Roger Pepples, 59; John Todd Killinger, 35; and Rodger Randall, 51, waived grand jury indictment and pleaded guilty in U.S. District Court to charges of conspiracy and knowingly signing and submitting false statements on a mortgage loan application. Killinger and Pepples also pleaded guilty to charges of income tax evasion.
The charge of submitting a false mortgage loan application carries the toughest penalty with a maximum 30-year prison term, $1 million fine and five years of supervised release. Conspiracy and income tax evasion each have a potential five-year prison term, supervised release, fines and other costs.
But federal prosecutors have the option of recommending a lighter sentence based on plea deals struck with the three investors. Pepples, Killinger and Randall have agreed to cooperate with the federal government's ongoing investigation of real estate flipping.
Flipping is an illegal buy-low, sell-high mortgage scam.
So far, nine real estate investors and title agents have been charged by federal prosecutors based on an investigation by the Internal Revenue Service's criminal investigation division, the U.S. Postal Inspection Service and the Federal Bureau of Investigation.
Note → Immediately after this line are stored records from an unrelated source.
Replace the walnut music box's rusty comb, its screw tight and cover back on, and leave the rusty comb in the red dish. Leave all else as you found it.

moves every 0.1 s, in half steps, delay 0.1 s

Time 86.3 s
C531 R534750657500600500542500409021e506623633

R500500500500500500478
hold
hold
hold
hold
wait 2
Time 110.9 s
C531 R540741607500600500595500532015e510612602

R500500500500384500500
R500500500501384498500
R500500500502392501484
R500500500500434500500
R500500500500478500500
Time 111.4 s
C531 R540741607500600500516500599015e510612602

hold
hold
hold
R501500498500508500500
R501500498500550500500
While it's legal to buy a house on the cheap and sell it at a higher price, federal prosecutors say illegal flipping involves some element of fraud such as an inflated property appraisal, false bank statements or phony pay verification.
Pepples' mortgage swindle of $2.5 million was the largest of any Cincinnati-area investor named so far in the investigation. Federal investigators calculate the loss based on the amount a bank or mortgage lender stands to lose even after reclaiming a house and selling it at sheriff's auction.
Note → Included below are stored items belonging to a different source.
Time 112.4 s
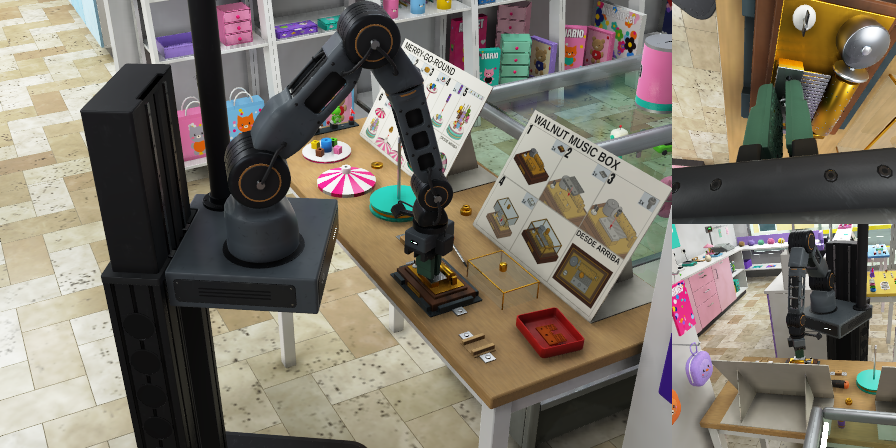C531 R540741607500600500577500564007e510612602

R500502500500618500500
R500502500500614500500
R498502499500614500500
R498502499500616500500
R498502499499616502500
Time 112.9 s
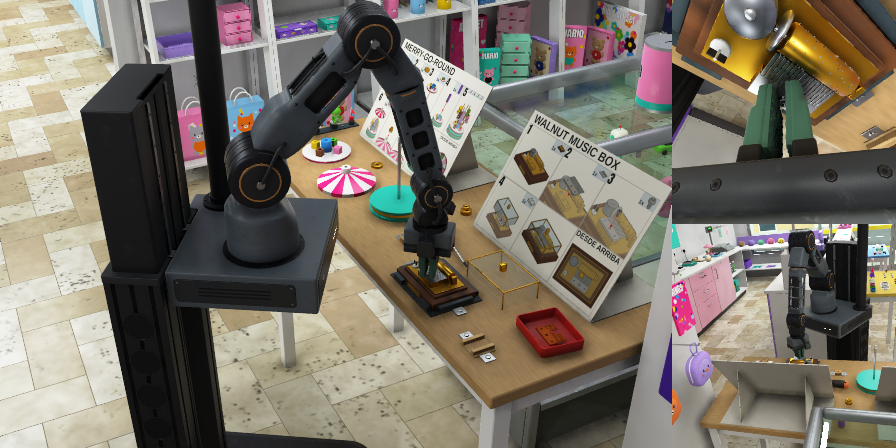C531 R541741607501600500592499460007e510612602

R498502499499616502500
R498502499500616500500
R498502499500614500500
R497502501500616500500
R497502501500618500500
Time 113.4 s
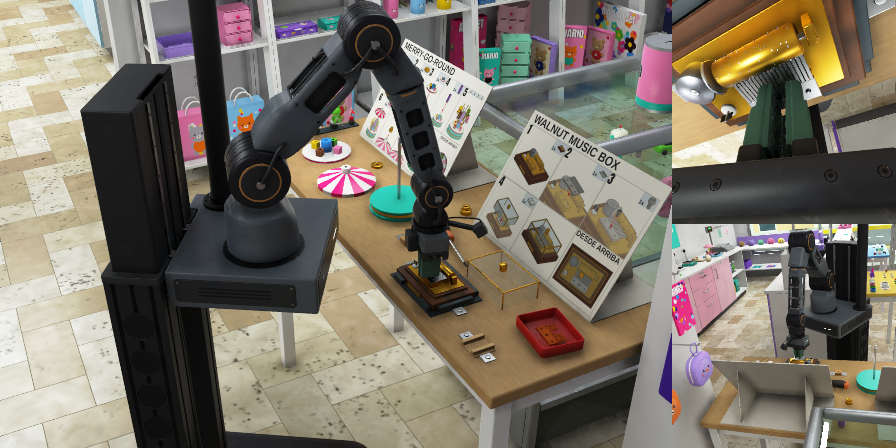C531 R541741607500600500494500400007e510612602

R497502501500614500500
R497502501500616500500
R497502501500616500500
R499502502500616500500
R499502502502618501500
Prosecutors contend that Pepples, a retired Cincinnati Public Schools math and gym teacher, primarily acted as a seller of several flipped properties from January 2000 through July 2003. These quick-turn deals typically involved an inflated property appraisal and sham down payment.
The prosecutors also say Pepples "willfully evaded" more than $106,000 in income taxes in 2000, 2001 and 2002. He received payoffs from the fraudulent loan deals either directly or through two companies he controlled, Timeco Investments and Vogel Properties.
When asked by U.S. District Judge Susan Dlott whether he admitted his role in the charges, Pepples bowed his head slightly and said, "Guilty, Your Honor."
Pepples, Killinger and Randall each declined to comment after Monday's court hearing. Each will face sentencing after probation officers complete a presentencing report.
Killinger acted both as a buyer and seller of flipped properties that cost lenders an estimated loss of $1.9 million.
For example, Killinger struck a deal in August 2001 to buy two homes in East Price Hill for $95,000 apiece. The homes were purchased by investor David Lockwood less than one month earlier for $40,000 each.
Killinger signed closing documents indicating that he brought a down payment of about $12,000 for each home when in fact he provided no money at all, according to prosecutors. Killinger also evaded income taxes in 2000 and 2001 by failing to report income he received directly or through three shell companies he controlled, Pioneer Construction, Maverick Investments Inc. and Crown Home Development Inc.
Randall was the least active of the three investors as measured by total estimated loss to lenders of more than $289,000.